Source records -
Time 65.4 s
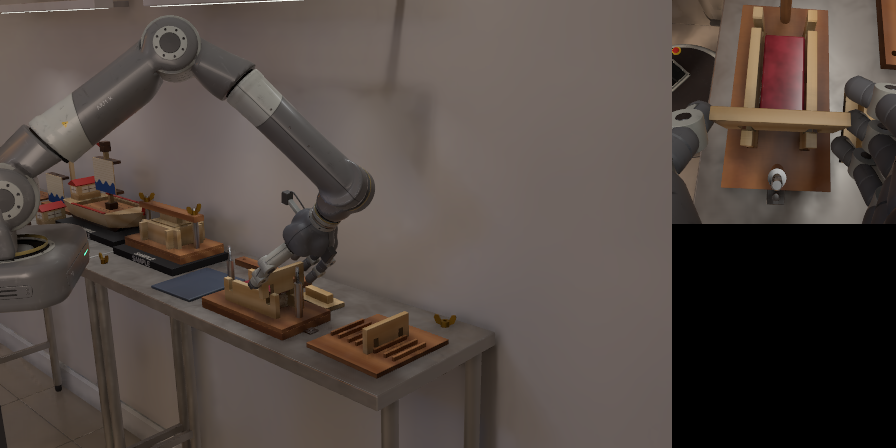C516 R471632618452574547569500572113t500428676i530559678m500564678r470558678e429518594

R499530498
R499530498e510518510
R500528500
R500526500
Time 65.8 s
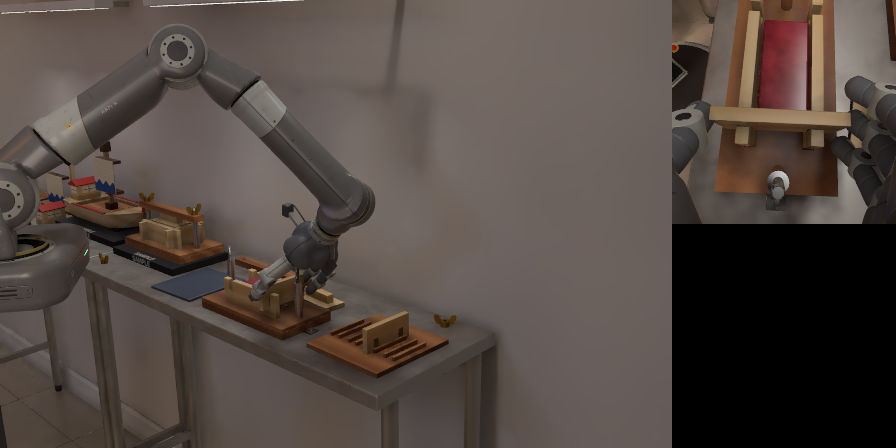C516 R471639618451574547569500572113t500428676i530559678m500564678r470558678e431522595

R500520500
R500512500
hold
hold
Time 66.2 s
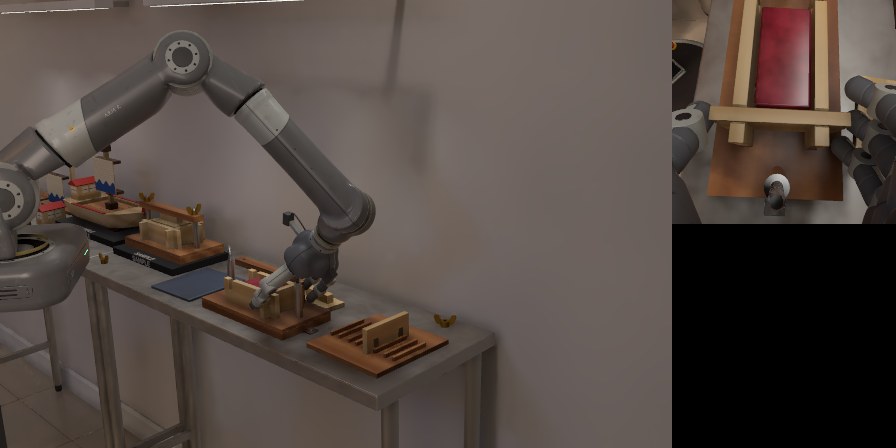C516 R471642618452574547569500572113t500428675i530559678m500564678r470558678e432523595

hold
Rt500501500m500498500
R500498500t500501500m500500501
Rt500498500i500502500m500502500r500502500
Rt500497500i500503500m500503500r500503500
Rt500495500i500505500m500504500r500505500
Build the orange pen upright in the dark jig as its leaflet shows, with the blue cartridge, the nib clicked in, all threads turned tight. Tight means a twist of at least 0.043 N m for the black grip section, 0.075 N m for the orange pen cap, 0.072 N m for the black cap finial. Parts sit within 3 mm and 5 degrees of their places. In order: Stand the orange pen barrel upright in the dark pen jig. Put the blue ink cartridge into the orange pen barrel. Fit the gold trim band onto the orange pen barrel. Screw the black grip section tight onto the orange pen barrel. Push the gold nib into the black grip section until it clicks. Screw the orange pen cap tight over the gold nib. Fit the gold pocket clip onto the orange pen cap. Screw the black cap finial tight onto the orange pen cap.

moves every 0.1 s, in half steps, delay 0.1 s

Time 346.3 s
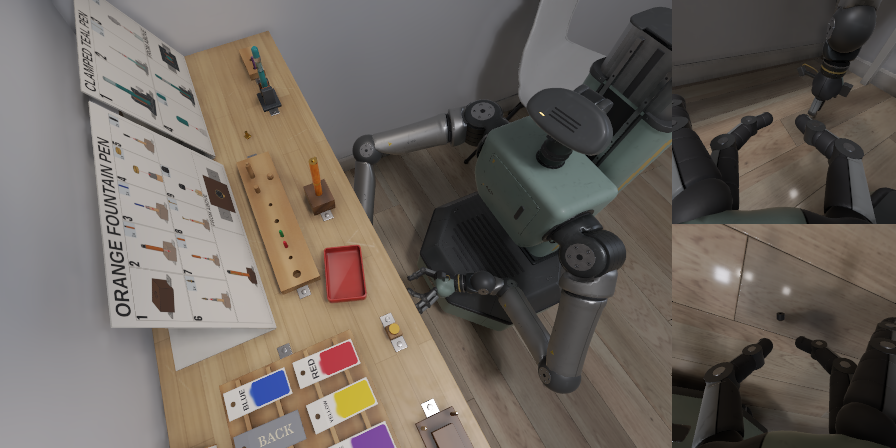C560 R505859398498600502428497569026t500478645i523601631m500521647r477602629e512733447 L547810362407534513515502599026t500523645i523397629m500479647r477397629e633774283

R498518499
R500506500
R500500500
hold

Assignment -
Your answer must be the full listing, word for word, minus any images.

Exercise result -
Time 65.4 s
C516 R471632618452574547569500572113t500428676i530559678m500564678r470558678e429518594

R499530498
R499530498e510518510
R500528500
R500526500
Time 65.8 s
C516 R471639618451574547569500572113t500428676i530559678m500564678r470558678e431522595

R500520500
R500512500
hold
hold
Time 66.2 s
C516 R471642618452574547569500572113t500428675i530559678m500564678r470558678e432523595

hold
Rt500501500m500498500
R500498500t500501500m500500501
Rt500498500i500502500m500502500r500502500
Rt500497500i500503500m500503500r500503500
Rt500495500i500505500m500504500r500505500
Build the orange pen upright in the dark jig as its leaflet shows, with the blue cartridge, the nib clicked in, all threads turned tight. Tight means a twist of at least 0.043 N m for the black grip section, 0.075 N m for the orange pen cap, 0.072 N m for the black cap finial. Parts sit within 3 mm and 5 degrees of their places. In order: Stand the orange pen barrel upright in the dark pen jig. Put the blue ink cartridge into the orange pen barrel. Fit the gold trim band onto the orange pen barrel. Screw the black grip section tight onto the orange pen barrel. Push the gold nib into the black grip section until it clicks. Screw the orange pen cap tight over the gold nib. Fit the gold pocket clip onto the orange pen cap. Screw the black cap finial tight onto the orange pen cap.

moves every 0.1 s, in half steps, delay 0.1 s

Time 346.3 s
C560 R505859398498600502428497569026t500478645i523601631m500521647r477602629e512733447 L547810362407534513515502599026t500523645i523397629m500479647r477397629e633774283

R498518499
R500506500
R500500500
hold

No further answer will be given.